I believe that it is necessary to adopt more concrete measures for the recovery of natural resources and the massification of gas — a fundamental consideration in these times of energy crisis. Another issue is the safe return to the classroom, because the schools suffer great abandonment: many have no water or drainage. So “back to the classroom” must also mean rebuilding the educational infrastructure dilapidated during the neoliberal era.
There are sectors of the Right that will do everything possible to prevent us from moving forward, and that is where we need to retake the leadership in communication and have a more fluid dialogue with the population. Unfortunately, practically all media take a very aggressive editorial line against the government.
And one more thing, not to be left unmentioned: we need the social front I just mentioned to begin to gain strength and take more concrete steps toward the Constituent Assembly, because that space is key in the task of mobilizing the popular forces to promote actions that will allow us to decide on the future of our Magna Carta and to promote the collection of signatures for a referendum that will allow us to decide whether there will be a new constitution.
The Constituent Assembly seems to be both necessary and hard to achieve: the people — or at least the people who voted enthusiastically for Castillo — loudly demand it, while the Right fights it tooth and nail. What possibility do you see of carrying out these more fundamental changes, which were part of Castillo’s electoral promises?
There’s no lack of demands for change; in fact, that is something on which there’s a large consensus. In the different polls, when asked the reasons for voting for Castillo, the main answer was “For a change.” There is a broad consensus that we are living through a large-scale crisis in Peru: corruption, the pandemic, economic crisis, unemployment, and much else. In short, people aspire to change and associate the president and the government with that possibility.

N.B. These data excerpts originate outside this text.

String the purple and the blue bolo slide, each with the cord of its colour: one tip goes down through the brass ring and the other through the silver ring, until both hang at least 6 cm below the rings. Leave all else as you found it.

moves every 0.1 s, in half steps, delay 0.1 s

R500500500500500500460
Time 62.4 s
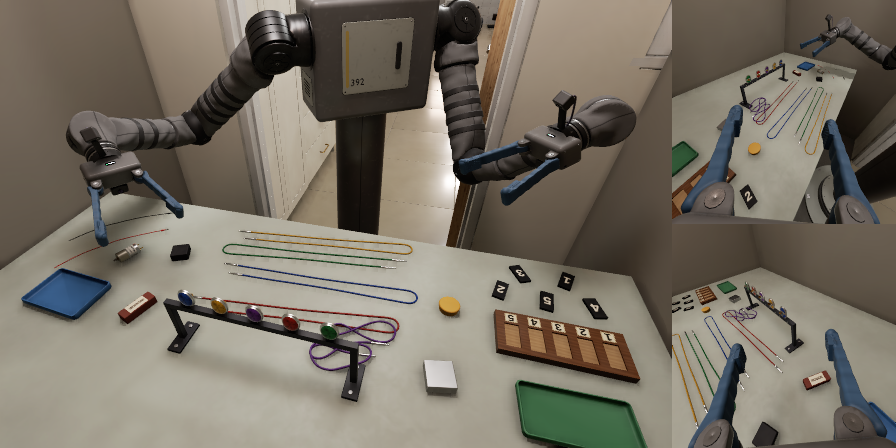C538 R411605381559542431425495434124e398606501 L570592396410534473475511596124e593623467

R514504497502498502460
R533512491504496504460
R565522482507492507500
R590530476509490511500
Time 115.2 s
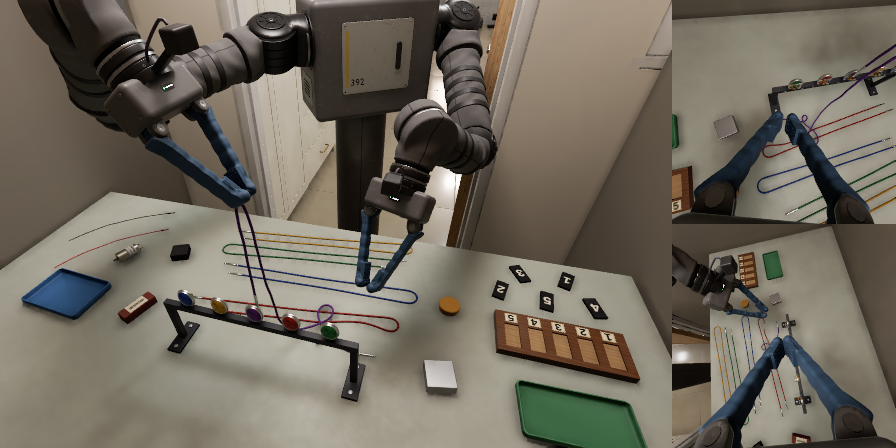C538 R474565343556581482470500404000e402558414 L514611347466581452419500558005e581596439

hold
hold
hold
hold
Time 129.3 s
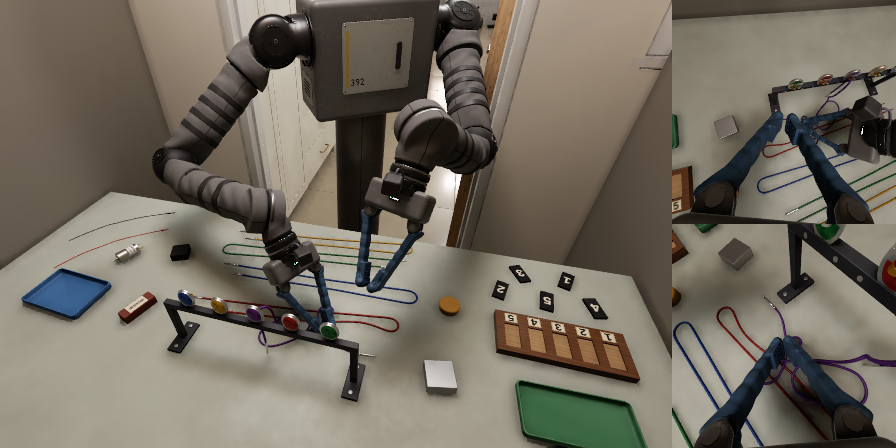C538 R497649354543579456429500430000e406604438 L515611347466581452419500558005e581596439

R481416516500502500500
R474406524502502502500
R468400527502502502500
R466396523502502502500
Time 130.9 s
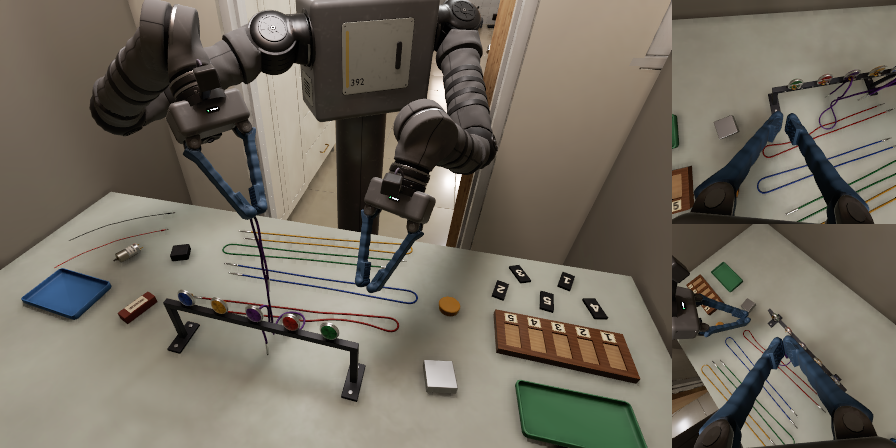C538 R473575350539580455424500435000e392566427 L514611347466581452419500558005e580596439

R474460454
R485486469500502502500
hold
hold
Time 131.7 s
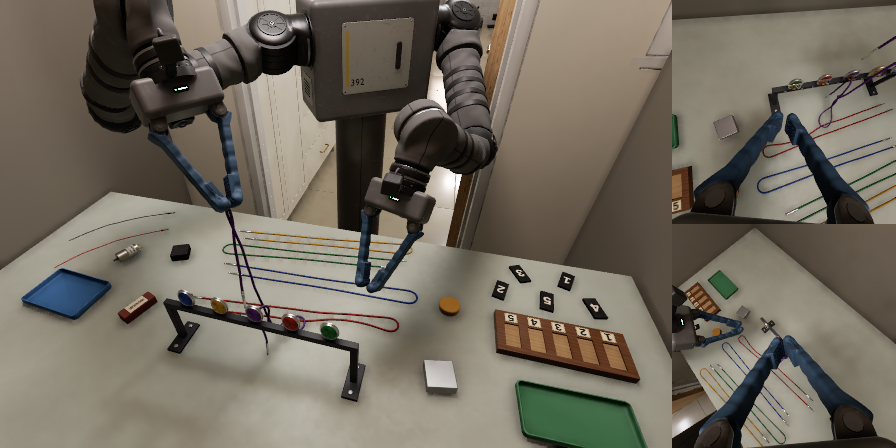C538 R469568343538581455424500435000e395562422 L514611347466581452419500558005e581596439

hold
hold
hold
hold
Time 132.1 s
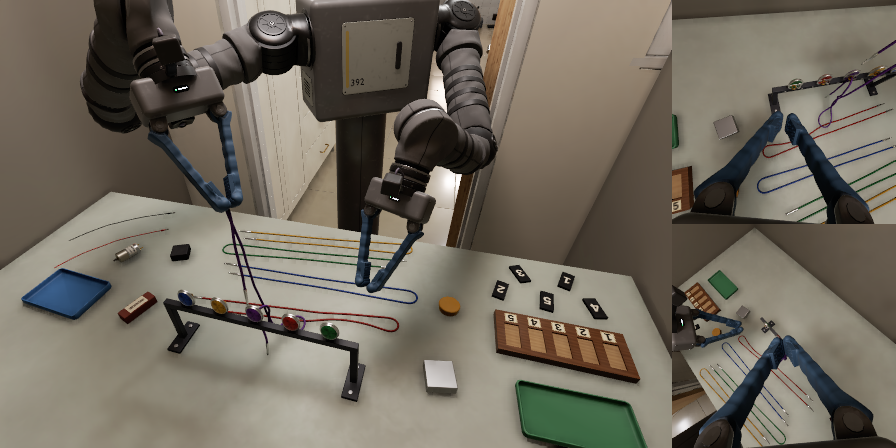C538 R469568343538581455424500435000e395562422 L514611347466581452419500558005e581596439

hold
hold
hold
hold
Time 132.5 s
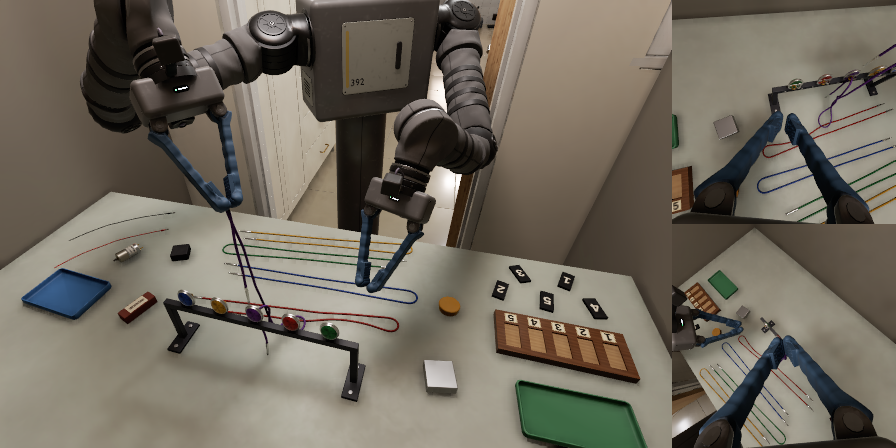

Now how are we going to give substance to these changes? I believe that it goes from the constituent project and the change of the constitution — a campaign promise that all of us in the cabinet share — to more concrete measures, such as generating employment and granting subsidies and extraordinary income in a more universal way to the people who are suffering the economic crisis, as we have effectively started to do.
There are similar redistributive changes aimed at improving people’s lives, but there are also more structural changes, which have to do with measures that we have already announced, such as the tax reform. It is worth remembering that Peru is one of the countries with the lowest tax burden in the continent (less than 15 percent). And to a undertake all these changes we need resources: to allocate to health, to education, to guaranteeing women’s rights and those of the most vulnerable populations. Addressing more structural issues is interrelated with change in the constitutional framework — that is, with a democratizing process that changes the institutional and economic model imposed by Fujimorism and supported by the 1993 constitution.
At the same time, the Right is very active in the streets collecting signatures to prevent a referendum from taking place. So the basic debate is whether the executive branch should promote the Constituent Assembly process or leave it to the social movements and parties. On that, we have an open discussion among the Left. But it is clear that this must be a task that brings people together and mobilizes the population. We — the political forces that insist on the need for a profound transformation — must find our own place on this path.